Question

1334. 阈值距离内邻居最少的城市

English Version

题目描述

有 n 个城市，按从 0 到 n-1 编号。给你一个边数组 edges，其中 edges[i] = [fromi, toi, weighti] 代表 fromi 和 toi 两个城市之间的双向加权边，距离阈值是一个整数 distanceThreshold。

返回能通过某些路径到达其他城市数目最少、且路径距离 最大 为 distanceThreshold 的城市。如果有多个这样的城市，则返回编号最大的城市。

注意，连接城市 _i_ 和 _j_ 的路径的距离等于沿该路径的所有边的权重之和。

 

示例 1：

输入：n = 4, edges = [[0,1,3],[1,2,1],[1,3,4],[2,3,1]], distanceThreshold = 4
输出：3
解释：城市分布图如上。
每个城市阈值距离 distanceThreshold = 4 内的邻居城市分别是：
城市 0 -> [城市 1, 城市 2] 
城市 1 -> [城市 0, 城市 2, 城市 3] 
城市 2 -> [城市 0, 城市 1, 城市 3] 
城市 3 -> [城市 1, 城市 2] 
城市 0 和 3 在阈值距离 4 以内都有 2 个邻居城市，但是我们必须返回城市 3，因为它的编号最大。

示例 2：

输入：n = 5, edges = [[0,1,2],[0,4,8],[1,2,3],[1,4,2],[2,3,1],[3,4,1]], distanceThreshold = 2
输出：0
解释：城市分布图如上。 
每个城市阈值距离 distanceThreshold = 2 内的邻居城市分别是：
城市 0 -> [城市 1] 
城市 1 -> [城市 0, 城市 4] 
城市 2 -> [城市 3, 城市 4] 
城市 3 -> [城市 2, 城市 4]
城市 4 -> [城市 1, 城市 2, 城市 3] 
城市 0 在阈值距离 2 以内只有 1 个邻居城市。

 

提示：

• 2 <= n <= 100
• 1 <= edges.length <= n * (n - 1) / 2
• edges[i].length == 3
• 0 <= fromi < toi < n
• 1 <= weighti, distanceThreshold <= 10^4
• 所有 (fromi, toi) 都是不同的。

解法

方法一：Dijkstra 算法

我们可以枚举每个城市 $i$ 作为起点，使用 Dijkstra 算法求出从 $i$ 到其他城市的最短距离，然后统计距离不超过阈值的城市个数，最后取最小的个数且编号最大的城市。

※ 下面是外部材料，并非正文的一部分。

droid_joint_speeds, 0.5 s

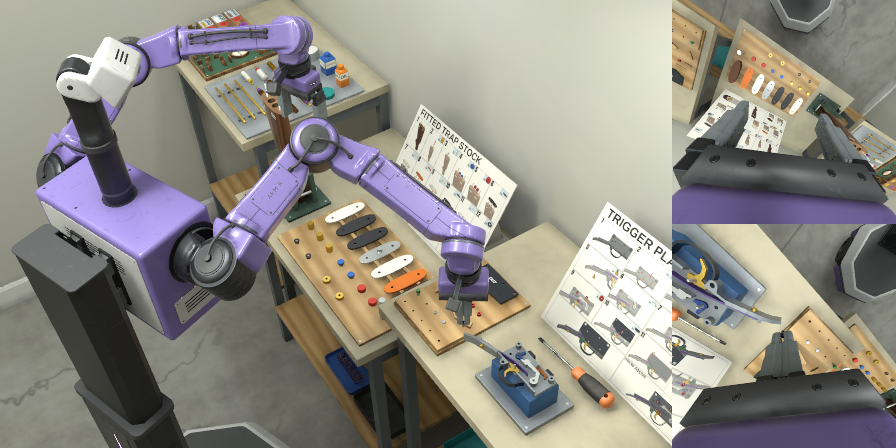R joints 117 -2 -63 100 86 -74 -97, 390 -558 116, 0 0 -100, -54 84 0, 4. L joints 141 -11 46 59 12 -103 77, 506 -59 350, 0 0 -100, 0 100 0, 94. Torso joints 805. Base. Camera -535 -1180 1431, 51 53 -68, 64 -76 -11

时间复杂度 $O(n^3)$，空间复杂度 $O(n^2)$。其中 $n$ 为城市个数。

class Solution:
  def findTheCity(
    self, n: int, edges: List[List[int]], distanceThreshold: int
  ) -> int:
    def dijkstra(u: int) -> int:
      dist = [inf] * n
      dist[u] = 0
      vis = [False] * n
      for _ in range(n):
        k = -1
        for j in range(n):
          if not vis[j] and (k == -1 or dist[k] > dist[j]):
            k = j
        vis[k] = True
        for j in range(n):
          # dist[j] = min(dist[j], dist[k] + g[k][j])
          if dist[k] + g[k][j] < dist[j]:
            dist[j] = dist[k] + g[k][j]
      return sum(d <= distanceThreshold for d in dist)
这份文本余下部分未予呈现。